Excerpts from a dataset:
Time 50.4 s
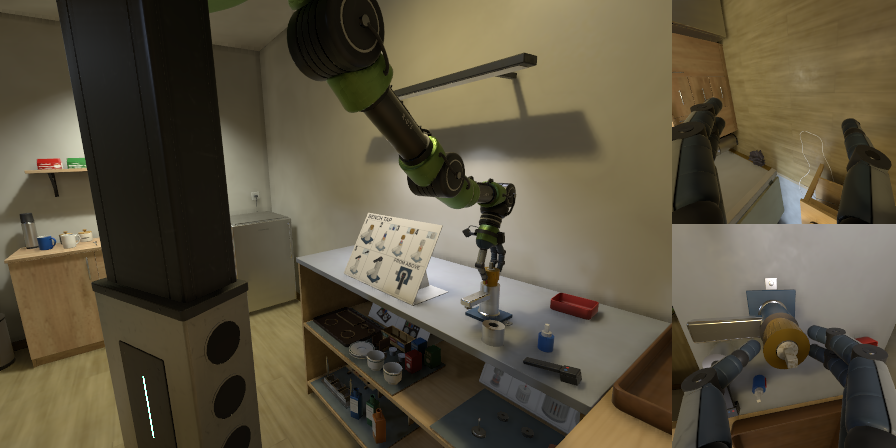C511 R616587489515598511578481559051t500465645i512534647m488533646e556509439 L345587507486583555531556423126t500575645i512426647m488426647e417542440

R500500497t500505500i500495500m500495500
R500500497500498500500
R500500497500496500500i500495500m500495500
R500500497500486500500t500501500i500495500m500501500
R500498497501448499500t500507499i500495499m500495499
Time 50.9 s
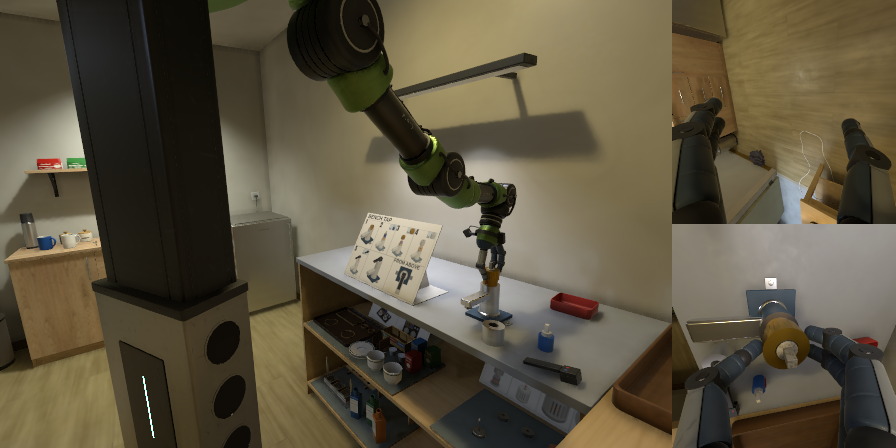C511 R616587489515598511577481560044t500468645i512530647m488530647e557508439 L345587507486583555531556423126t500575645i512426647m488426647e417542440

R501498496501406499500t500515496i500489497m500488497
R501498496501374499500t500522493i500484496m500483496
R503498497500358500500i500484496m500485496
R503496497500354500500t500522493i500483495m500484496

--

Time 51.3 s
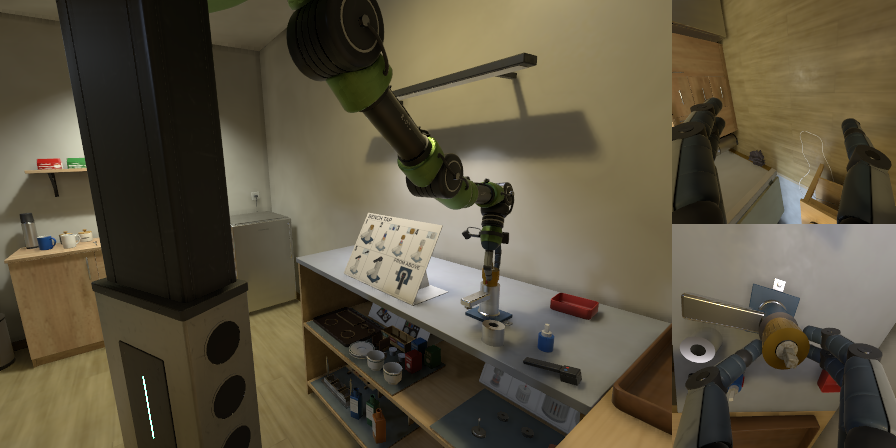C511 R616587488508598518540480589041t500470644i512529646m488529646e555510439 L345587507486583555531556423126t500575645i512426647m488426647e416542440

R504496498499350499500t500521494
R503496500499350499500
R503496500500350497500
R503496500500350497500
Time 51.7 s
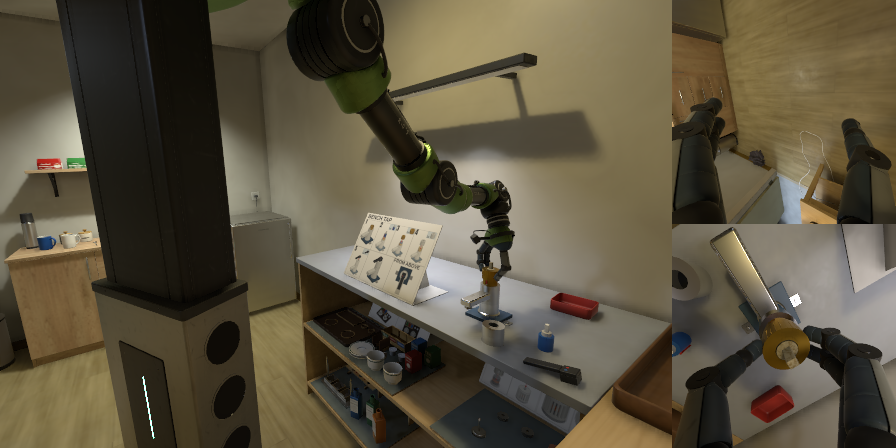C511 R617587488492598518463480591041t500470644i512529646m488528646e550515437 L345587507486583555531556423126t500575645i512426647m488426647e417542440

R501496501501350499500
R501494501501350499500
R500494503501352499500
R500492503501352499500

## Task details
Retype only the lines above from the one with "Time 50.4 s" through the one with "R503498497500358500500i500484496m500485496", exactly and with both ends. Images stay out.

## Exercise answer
Time 50.4 s
C511 R616587489515598511578481559051t500465645i512534647m488533646e556509439 L345587507486583555531556423126t500575645i512426647m488426647e417542440

R500500497t500505500i500495500m500495500
R500500497500498500500
R500500497500496500500i500495500m500495500
R500500497500486500500t500501500i500495500m500501500
R500498497501448499500t500507499i500495499m500495499
Time 50.9 s
C511 R616587489515598511577481560044t500468645i512530647m488530647e557508439 L345587507486583555531556423126t500575645i512426647m488426647e417542440

R501498496501406499500t500515496i500489497m500488497
R501498496501374499500t500522493i500484496m500483496
R503498497500358500500i500484496m500485496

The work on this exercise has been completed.